@DataSchema declarations
DataSchema
can be used as an argument for cast and convertTo functions. It provides typed data access for raw dataframes you read from I/O sources and serves as a starting point for the compiler plugin to derive schema changes.
Example 1:
@DataSchema
interface Person {
val firstName: String
}
Generated code:
val DataRow<Person>.firstName: Int = this["firstName"] as String
val ColumnsScope<Person>.firstName: DataColumn<Int> = this["firstName"] as DataColumn<String>
Example 2:
@DataSchema
interface Person {
@ColumnName("first_name")
val firstName: String
}
ColumnName
annotation changes how generated extension properties pull the data from a dataframe:
Generated code:
val DataRow<Person>.firstName: Int = this["first_name"] as String
val ColumnsScope<Person>.firstName: DataColumn<Int> = this["first_name"] as DataColumn<String>
Generated extension properties are used to access values in DataRow
and to access columns in ColumnsScope
, which is either DataFrame
or ColumnSelectionDsl
DataRow
:
val row = df[0]
row.firstName
df.filter { firstName.startsWith("L") }
df.add("newCol") { firstName }
DataFrame
:
val col = df.firstName
val value = col[0]
ColumnSelectionDsl
:
df.convert { firstName }.with { it.uppercase() }
df.select { firstName }
df.rename { firstName }.into("name")
DataSchema can be a top-level data class, in which case two additional API become available
@DataSchema
class WikiData(val name: String, val paradigms: List<String>)
dataFrameOf
overload that creates a dataframe instance from objects
val languages = dataFrameOf(
WikiData("Kotlin", listOf("object-oriented", "functional", "imperative")),
WikiData("Haskell", listOf("Purely functional")),
WikiData("C", listOf("imperative")),
WikiData("Pascal", listOf("imperative")),
WikiData("Idris", listOf("functional")),
)
append
overload that takes an object and appends it as a row
val ocaml = WikiData("OCaml", listOf("functional", "imperative", "modular", "object-oriented"))

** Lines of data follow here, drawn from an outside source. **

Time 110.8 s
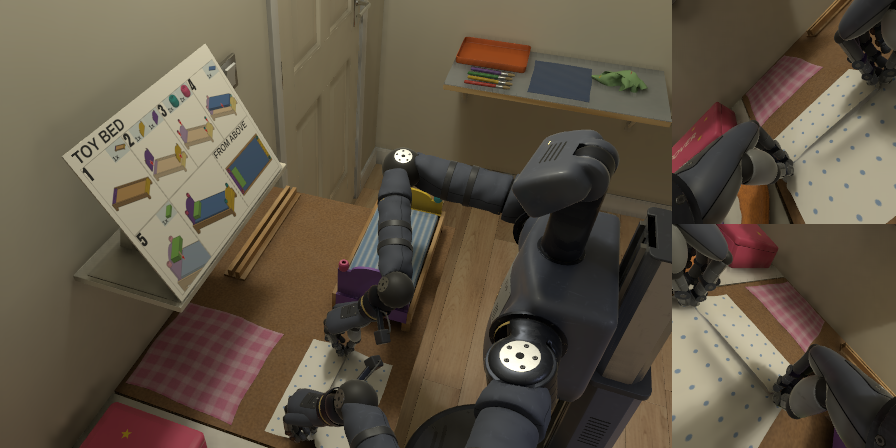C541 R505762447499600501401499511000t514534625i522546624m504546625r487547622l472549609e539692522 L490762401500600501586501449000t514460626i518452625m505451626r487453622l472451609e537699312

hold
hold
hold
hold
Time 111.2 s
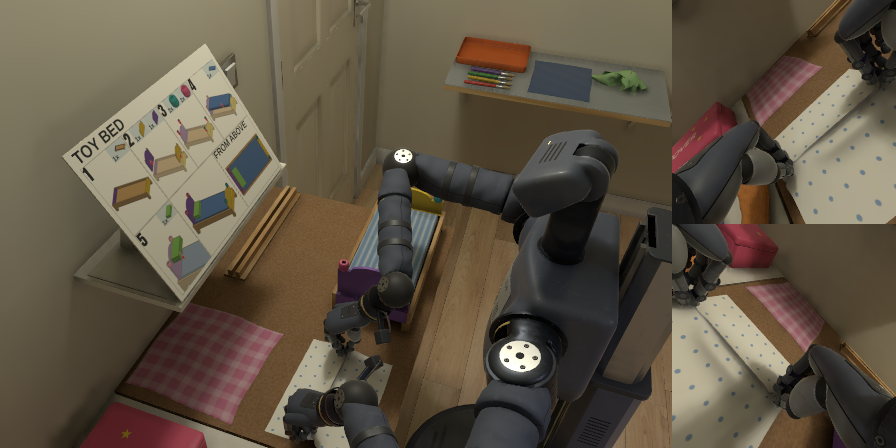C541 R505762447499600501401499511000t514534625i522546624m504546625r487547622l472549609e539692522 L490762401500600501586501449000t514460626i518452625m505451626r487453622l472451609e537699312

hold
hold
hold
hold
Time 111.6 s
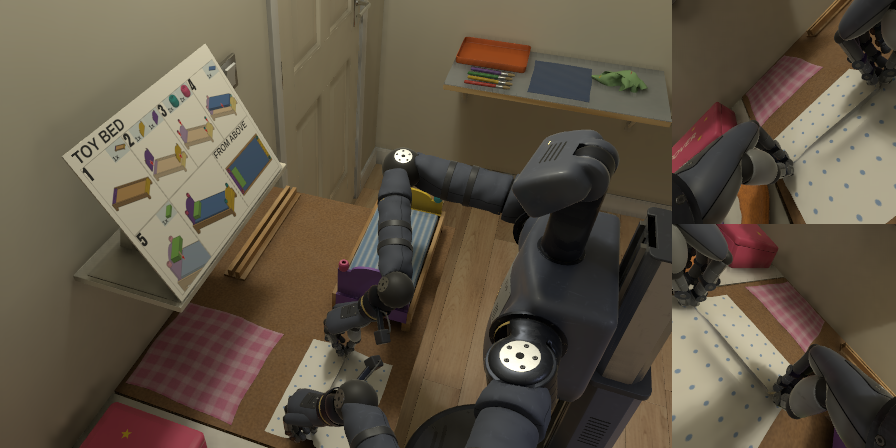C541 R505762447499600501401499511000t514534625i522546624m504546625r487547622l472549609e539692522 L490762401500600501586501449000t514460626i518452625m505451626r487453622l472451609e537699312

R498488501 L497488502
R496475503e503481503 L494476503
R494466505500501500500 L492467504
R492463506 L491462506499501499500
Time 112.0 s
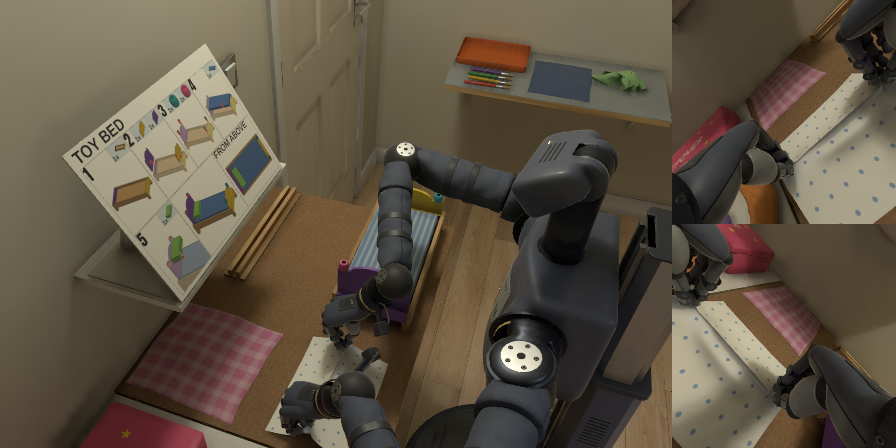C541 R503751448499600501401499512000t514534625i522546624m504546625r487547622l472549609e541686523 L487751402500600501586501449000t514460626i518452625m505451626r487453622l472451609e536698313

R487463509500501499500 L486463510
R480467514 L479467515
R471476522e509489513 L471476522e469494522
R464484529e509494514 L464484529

val languages1 = languages.append(ocaml)
Nested structure can be a JSON that you read from a file.
[
{
"id": "1",
"participants": [
{
"name": {
"firstName": "Alice",
"lastName": "Cooper"
},
"age": 15,
"city": "London"
},
{
"name": {
"firstName": "Bob",
"lastName": "Dylan"
},
"age": 45,
"city": "Dubai"
}
]
},
{
"id": "2",
"participants": [
{
"name": {
"firstName": "Charlie",
"lastName": "Daniels"
},
"age": 20,
"city": "Moscow"
},
{
"name": {
"firstName": "Charlie",
"lastName": "Chaplin"
},
"age": 40,
"city": "Milan"
}
]
}
]
You get dataframe with this schema
id: String
participants: *
name:
firstName: String
lastName: String
age: Int
city: String
participants
isFrameColumn
name
isColumnGroup
Here's the data schema that matches it:
@DataSchema
data class Group(
val id: String,
val participants: List<Person>
)
@DataSchema
data class Person(
val name: Name,
val age: Int,
val city: String?
)
@DataSchema
data class Name(
val firstName: String,
val lastName: String,
)
val url = "https://raw.githubusercontent.com/Kotlin/dataframe/refs/heads/master/data/participants.json"
val df = DataFrame.readJson(url).cast<Group>()